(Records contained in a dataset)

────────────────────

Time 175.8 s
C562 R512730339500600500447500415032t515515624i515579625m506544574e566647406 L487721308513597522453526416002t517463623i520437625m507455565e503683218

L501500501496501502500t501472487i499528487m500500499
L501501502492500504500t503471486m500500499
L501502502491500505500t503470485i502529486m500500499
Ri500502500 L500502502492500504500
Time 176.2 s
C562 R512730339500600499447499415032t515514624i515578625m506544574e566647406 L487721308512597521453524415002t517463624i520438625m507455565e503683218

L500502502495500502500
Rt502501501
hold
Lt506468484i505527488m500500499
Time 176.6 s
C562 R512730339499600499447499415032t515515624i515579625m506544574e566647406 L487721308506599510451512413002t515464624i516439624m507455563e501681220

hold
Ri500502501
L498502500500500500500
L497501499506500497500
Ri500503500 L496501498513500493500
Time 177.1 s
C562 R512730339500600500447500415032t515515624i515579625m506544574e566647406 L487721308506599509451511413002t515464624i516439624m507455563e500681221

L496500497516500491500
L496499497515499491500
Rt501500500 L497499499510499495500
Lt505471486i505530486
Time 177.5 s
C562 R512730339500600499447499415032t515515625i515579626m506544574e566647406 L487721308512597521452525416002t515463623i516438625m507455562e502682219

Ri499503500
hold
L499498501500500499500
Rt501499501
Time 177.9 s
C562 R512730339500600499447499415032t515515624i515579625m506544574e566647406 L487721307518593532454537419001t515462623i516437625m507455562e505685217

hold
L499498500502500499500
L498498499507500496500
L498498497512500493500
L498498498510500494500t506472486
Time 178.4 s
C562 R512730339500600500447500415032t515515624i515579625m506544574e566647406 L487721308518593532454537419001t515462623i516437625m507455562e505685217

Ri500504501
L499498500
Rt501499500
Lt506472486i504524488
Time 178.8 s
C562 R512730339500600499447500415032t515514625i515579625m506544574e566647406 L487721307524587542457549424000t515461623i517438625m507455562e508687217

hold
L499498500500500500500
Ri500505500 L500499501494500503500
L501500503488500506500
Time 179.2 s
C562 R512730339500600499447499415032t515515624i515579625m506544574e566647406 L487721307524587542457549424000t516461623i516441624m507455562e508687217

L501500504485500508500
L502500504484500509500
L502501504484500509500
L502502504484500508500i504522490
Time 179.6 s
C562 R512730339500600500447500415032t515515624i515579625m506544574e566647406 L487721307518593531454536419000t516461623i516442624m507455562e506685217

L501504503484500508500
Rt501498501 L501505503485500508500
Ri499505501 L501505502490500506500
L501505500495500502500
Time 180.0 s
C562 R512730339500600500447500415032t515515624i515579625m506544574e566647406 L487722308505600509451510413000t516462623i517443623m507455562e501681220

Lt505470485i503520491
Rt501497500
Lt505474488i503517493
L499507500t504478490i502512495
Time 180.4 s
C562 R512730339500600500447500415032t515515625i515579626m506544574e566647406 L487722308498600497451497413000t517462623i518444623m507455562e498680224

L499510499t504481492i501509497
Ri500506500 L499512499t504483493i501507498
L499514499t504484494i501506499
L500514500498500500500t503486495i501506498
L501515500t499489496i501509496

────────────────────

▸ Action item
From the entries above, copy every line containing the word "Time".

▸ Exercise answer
Time 175.8 s
Time 176.2 s
Time 176.6 s
Time 177.1 s
Time 177.5 s
Time 177.9 s
Time 178.4 s
Time 178.8 s
Time 179.2 s
Time 179.6 s
Time 180.0 s
Time 180.4 s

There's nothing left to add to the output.